Reinforcement learning (RL) is getting significant attention due to the recent successful demonstration of the ‘Go game’, where the RL agents outperform humans in certain tasks (video game [1], playing Go [2]). Although the demonstration shows the great potential of the RL, those game environments are confined and restrictive compared to what ordinary humans go through in their everyday life. One of the major differences between the game environment and the real-life is the presence of unknown factors, i.e. the observation of the state of the environment is incomplete. Most RL algorithms are based on the assumption that complete state observation is available, and the state transition depends on the current state and the action (Markovian assumption). Markov decision process (MDP) is a modeling framework with the Markovian assumption. Development and analysis of the standard RL algorithm are based on MDP. Applying those RL algorithms with incomplete observation may lead to poor performance. In [3], the authors showed that a standard policy evaluation algorithm can result in an arbitrary error due to the incomplete state observation. In fact, the RL agent in [1] shows poor performance for the games, where inferring the hidden context is the key for winning.

Partially observable Markov decision process (POMDP) is a generalization of MDP that incorporates the incomplete state observation model. When the model parameter of a POMDP is given, the optimal policy is determined by using dynamic programming on the belief state of MDP, which is transformed from the POMDP [4]. The belief state of MDP has continuous state space, even though the corresponding POMDP has finite state space. Hence, solving a dynamic programming problem on the belief state of MDP is computationally challenging. There exist a number of results to obtain approximate solutions to the optimal policy, when the model is given, [5, 6]. When the model of POMDP is not given (model-free), a choice is in the policy gradient approach without relying on Bellman’s optimality. For example, Monte-Carlo policy gradient approaches [7, 8]

are known to be less vulnerable to the incomplete observation, since they do not require to learn the optimal action-value function, which is defined using the state of the environment. However, the Monte-Carlo policy gradient estimate has high variance so that convergence to the optimal policy typically takes longer as compared to other RL algorithms, which utilize Bellman’s optimality principle when the full state observation is available.

A natural idea is to use a dynamic estimator of the hidden state and apply the optimality principle to the estimated state. Due to its universal approximation property, the recurrent neural networks (RNN) are used to incorporate the estimation of the hidden state in reinforcement learning. In

[9], the authors use an RNN to approximate the optimal value state function using the memory effect of the RNN. In [10], the authors propose an actor-critic algorithm, where RNN is used for the critic that takes the sequential data. However, the RNNs in [9, 10] are trained only based on the Bellman optimality principle, but do not consider how accurately the RNNs can estimate the state which is essential for applying Bellman optimality principle. Without reasonable state estimation, taking an optimal decision even with given correct optimal action-value function is not possible.
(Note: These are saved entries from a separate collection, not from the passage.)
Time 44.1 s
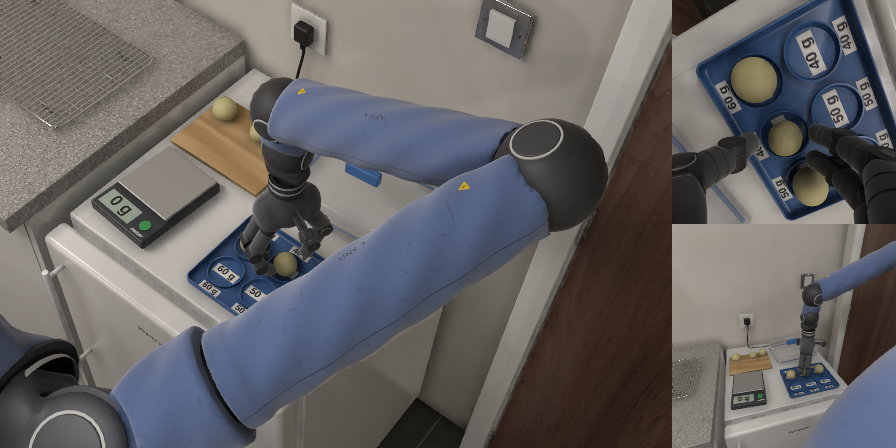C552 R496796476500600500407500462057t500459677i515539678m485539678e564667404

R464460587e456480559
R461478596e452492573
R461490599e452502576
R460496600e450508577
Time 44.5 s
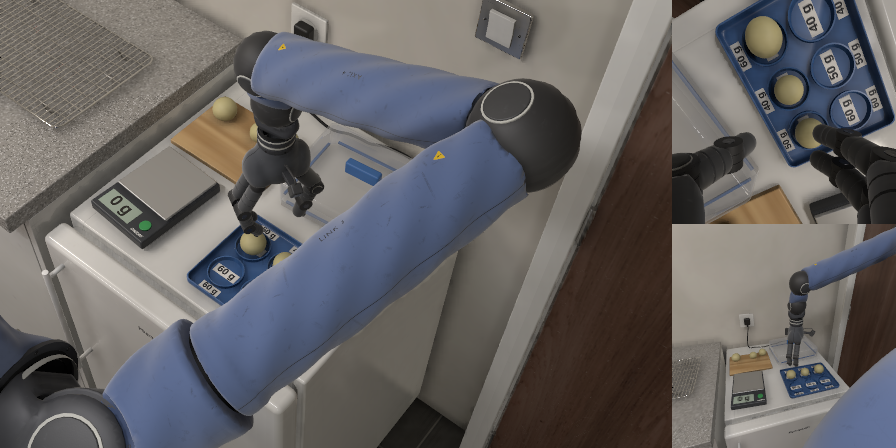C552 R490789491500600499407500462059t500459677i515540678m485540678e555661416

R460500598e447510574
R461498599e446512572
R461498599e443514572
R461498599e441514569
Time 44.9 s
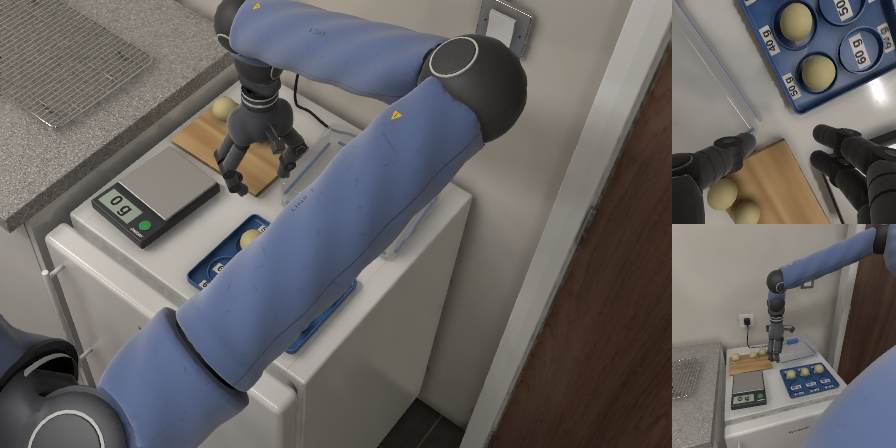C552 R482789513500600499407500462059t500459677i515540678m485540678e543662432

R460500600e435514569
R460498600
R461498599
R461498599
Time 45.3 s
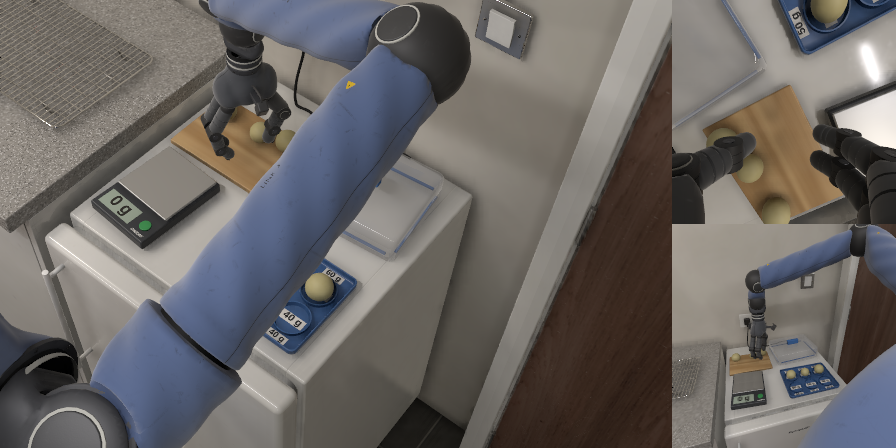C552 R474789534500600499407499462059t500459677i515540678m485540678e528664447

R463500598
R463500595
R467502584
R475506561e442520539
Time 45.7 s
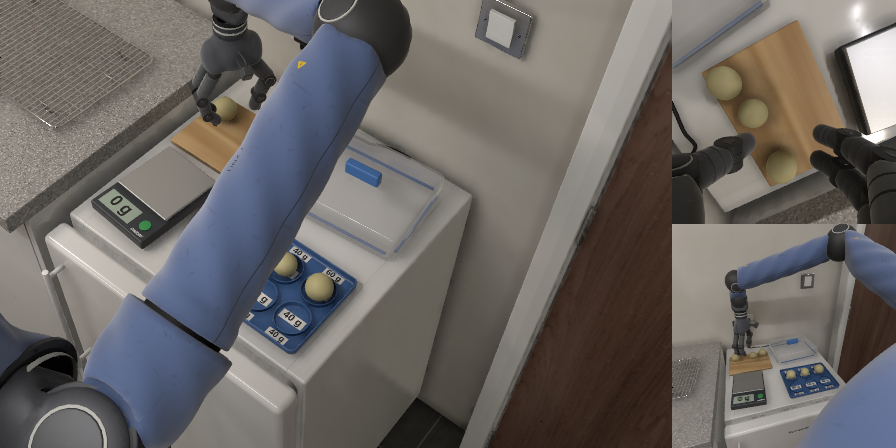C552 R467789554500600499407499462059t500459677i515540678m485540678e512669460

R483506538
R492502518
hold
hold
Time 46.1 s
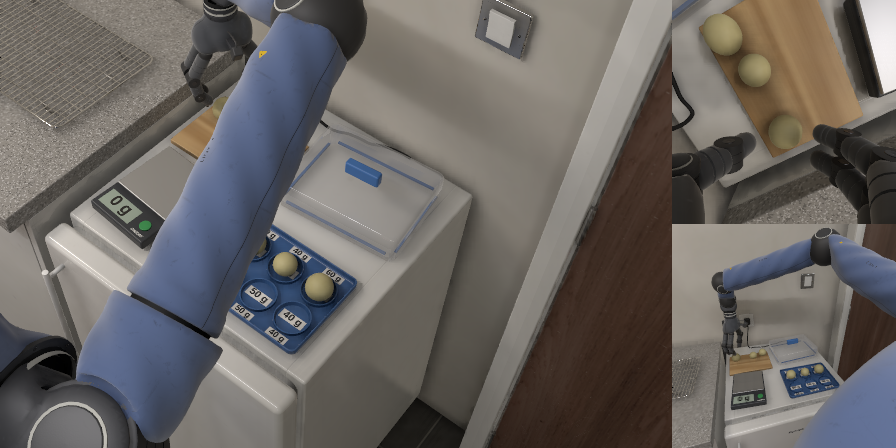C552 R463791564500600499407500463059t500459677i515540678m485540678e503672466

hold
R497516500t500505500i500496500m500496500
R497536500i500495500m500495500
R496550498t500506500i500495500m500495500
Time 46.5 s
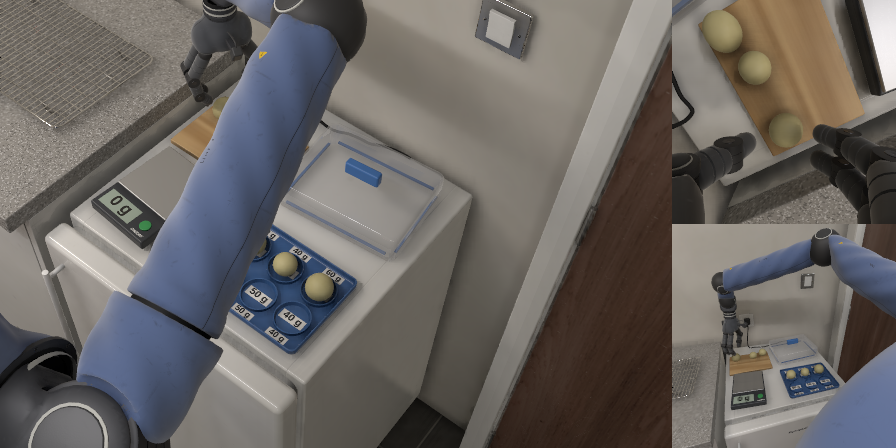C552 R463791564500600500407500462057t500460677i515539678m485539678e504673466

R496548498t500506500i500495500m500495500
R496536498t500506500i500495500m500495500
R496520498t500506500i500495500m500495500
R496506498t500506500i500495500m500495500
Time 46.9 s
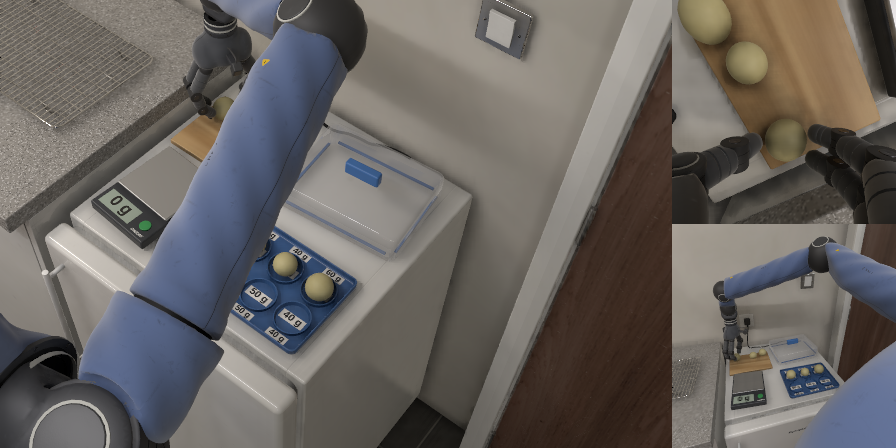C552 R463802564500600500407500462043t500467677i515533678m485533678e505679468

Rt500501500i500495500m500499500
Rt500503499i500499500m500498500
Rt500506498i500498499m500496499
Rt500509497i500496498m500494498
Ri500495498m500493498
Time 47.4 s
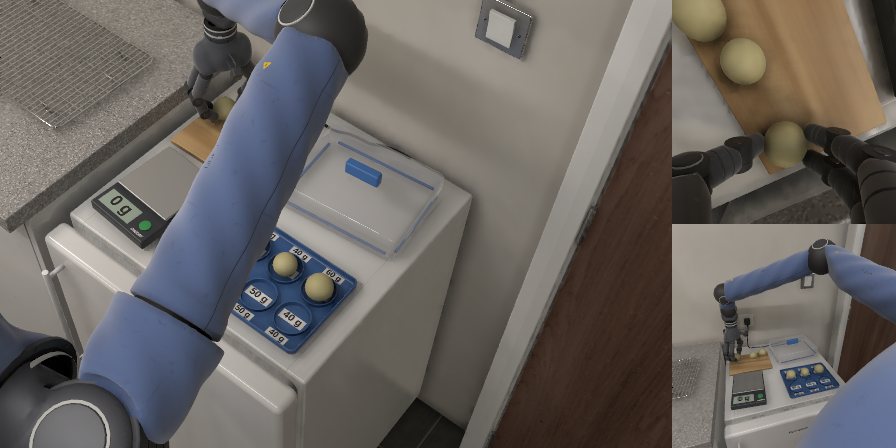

To the best of the authors’ knowledge, most RNNs used in reinforcement learning do not consider how the RNN accurately infers the hidden state.In this paper, we aim to develop a recursive estimation algorithm for a POMDP to estimate the parameters of the model, predict the hidden state, and also determine the optimal value state function concurrently. The idea of using a recursive state predictor (Bayesian state belief filter) in RL was investigated in [11, 12, 13, 14]. In [11], the author proposed to use the Bayesian state belief filter for the estimation of the Q-function. In [12], the authors implemented the Bayesian state belief update with an approximation technique for the ease of computation and analyzed its convergence. More recently, the authors in [13] combine the Bayesian state belief filter and QMDP [5]. However, the algorithms in [11, 12, 13] require the POMDP model parameter readily available^{1}^{1}1In [12], the algorithm needs full state observation for the system identification of POMDP.. A *model-free* reinforcement learning that uses HMM formulation is presented in [14]. The result in [14] shares the same idea as ours, where we use HMM estimator with a fixed behavior policy, in order to disambiguate the hidden state, learn the POMDP parameters, and find optimal policy. However, the algorithm in [14] involves multiple phases, including identification and design, which are hard to apply online to real-time learning tasks, whereas recursive estimation is more suitable (e.g., DQN, DDPG, or Q-learning are online algorithms). The main contribution of this paper is to present and analyze a new *on-line* estimation algorithm to simultaneously estimate the POMDP model parameters and corresponding optimal action-value function (Q-function), where we employ online HMM estimation techniques [15, 16].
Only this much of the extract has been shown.